24 enero,2024 3:56 am

José Agustín, la (h)onda huella

Netzahualcóyotl Bustamante Santín

 

La charla fue íntima, cordial, amistosa. El autor de Se está haciendo tarde (final de laguna) llegó puntual a la cita. Escritores, narradores, trovadores y poetas de Guerrero y Morelos se reunían para exponer y conocer sus trabajos, su producción editorial, intercambiar experiencias y explorar proyectos conjuntos. Los promotores de la tertulia habían decidido organizarla en Cuautla por ser el lugar donde residía el escritor de la onda desde la década de los ochentas. Que apadrinara pues la vernácula ceremonia.

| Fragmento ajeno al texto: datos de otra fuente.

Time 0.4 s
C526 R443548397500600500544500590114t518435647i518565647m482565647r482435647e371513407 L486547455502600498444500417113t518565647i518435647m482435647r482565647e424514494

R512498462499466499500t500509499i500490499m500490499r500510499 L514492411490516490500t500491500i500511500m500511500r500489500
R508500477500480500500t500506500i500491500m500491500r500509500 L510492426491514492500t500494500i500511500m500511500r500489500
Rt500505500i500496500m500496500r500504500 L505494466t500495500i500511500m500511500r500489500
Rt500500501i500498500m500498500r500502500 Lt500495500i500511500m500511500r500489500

Era octubre de 1999, hace 24 años. El salón era pequeño, sin el calor sofocante que castiga y hostiga a la Heroica ciudad morelense. El maestro José Agustín con su tradicional camisa manga corta, gafas hexagonales y la sonrisa adherida, saluda amable y sincero. Ahí le esperan un grupo de escritoras y compositores convocados para la ocasión para charlar de cuates con el autor: Victoria Enríquez, Gela Manzano, Judith Solís, Fulgencio Bustamante e Isaías Alanís entre otros.

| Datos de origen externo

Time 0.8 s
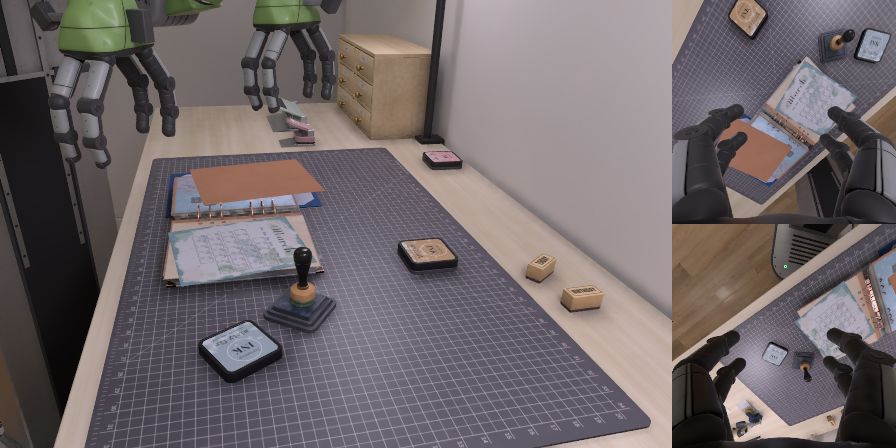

Aquel encuentro buscaba afianzar los lazos culturales entre estados vecinos que comparten profundos vínculos identitarios. Era un diálogo bidireccional sobre la tradición oral y escrita, que apelaba a los nexos históricos, antropológicos, gastronómicos y territoriales de esta región del sur del país. Tuvo lugar 10 años antes del absurdo percance que sufrió el autor de Tragicomedia Mexicana ocurrido en abril de 2009 en el Teatro de la Ciudad de la capital poblana, que le dejó con graves secuelas de salud que afrontó con fuerza y entereza los restantes 15 años de su vida.

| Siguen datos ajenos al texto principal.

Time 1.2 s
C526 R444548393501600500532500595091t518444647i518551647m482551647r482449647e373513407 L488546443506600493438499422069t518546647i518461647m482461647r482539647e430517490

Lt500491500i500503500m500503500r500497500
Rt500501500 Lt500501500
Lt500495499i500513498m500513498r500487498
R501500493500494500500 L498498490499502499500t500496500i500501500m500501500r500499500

Irreverente, irredento, libre, sobre todo libre, José Agustín confesó entre carcajadas que en su dilatada trayectoria literaria ningún premio le enorgullecía más que haber recibido en Monterrey a mediados de los noventa (en realidad fue en el municipio conurbado de Guadalupe) el reconocimiento que lo distinguía como “la verga de oro de la literatura mexicana” en ocasión del medio centenario de su nacimiento.

En efecto, su prolífica obra como novelista, ensayista, guionista, cronista y dramaturgo solo fue merecedora del prestigiado Premio Mazatlán de Literatura en 2005 por la novela Vida con mi viuda o el Nacional de Ciencias y Artes en 2011 (que fue suspendido en el actual sexenio). Cuando las Jornadas Alarconianas en sus inicios eran un auténtico festival cultural taxqueño que ponderaba la literatura novohispana, se le reconoció con el ahora menguado Premio Juan Ruiz de Alarcón por la obra de teatro Círculo vicioso, en 1993.

Esa tarde de otoño, José Agustín nos recreó con un palomazo literario, con sus inagotables anécdotas, preguntaba los alcances de aquel encuentro cultural de dos entidades con nombres de insurgentes; contaba el impacto que tuvo en círculos políticos la trilogía de Tragicomedia en la época de Salinas-Zedillo; en fin, bromeaba sardónico con elegancia prístina; a sus 55 años era un chavo afable y empático, animado. Su sencillez era proporcional a su lucidez.

Es práctica habitual en los círculos literarios escuchar reiteradas críticas a los estímulos, becas y premios que reciben escritores consumados o aclamados, por la amistad que tienen con miembros del jurado de un certamen. José Agustín no formaba parte de esa casta (ahora que está de moda referirse a ese núcleo), nunca quiso serlo. Era un personaje que, sobre todo ahora que ha partido, resulta complejísimo clasificar. Era la quintaesencia de la literatura de a pie. En definitiva, no era nuestro Bukowsky. Era simplemente nuestro Juan Rulfo en clave contracultural.

Ni la manida discusión sobre su lugar de nacimiento, Guadalajara o Acapulco, o la duda respecto al parentesco con el prolífico compositor de Linaloe, José Agustín Ramírez Altamirano, que en realidad era su tío abuelo, incomodaban al también melómano cada vez que le inquirían sobre ambas cuestiones. José Agustín estaba llamado a ser solo José Agustín. Él tan original como su nombre mismo.

Como sostiene el director de El Sur, Guerrero tiene una gran deuda, ahora póstuma, con su memoria y su legado. Honrar su obra es ingente e impostergable. Vendría bien inscribir su nombre en letras doradas en el recinto parlamentario del estado o ya que estamos en tiempos de reconstrucción, rebautizar la Costera de Acapulco con su nombre. Al mismo tiempo, distribuir masivamente en una edición popular una o dos de sus novelas más emblemáticas entre jóvenes surianos. Con eso no lo homenajeamos cabalmente, pero al menos dejamos constancia del desagravio colectivo.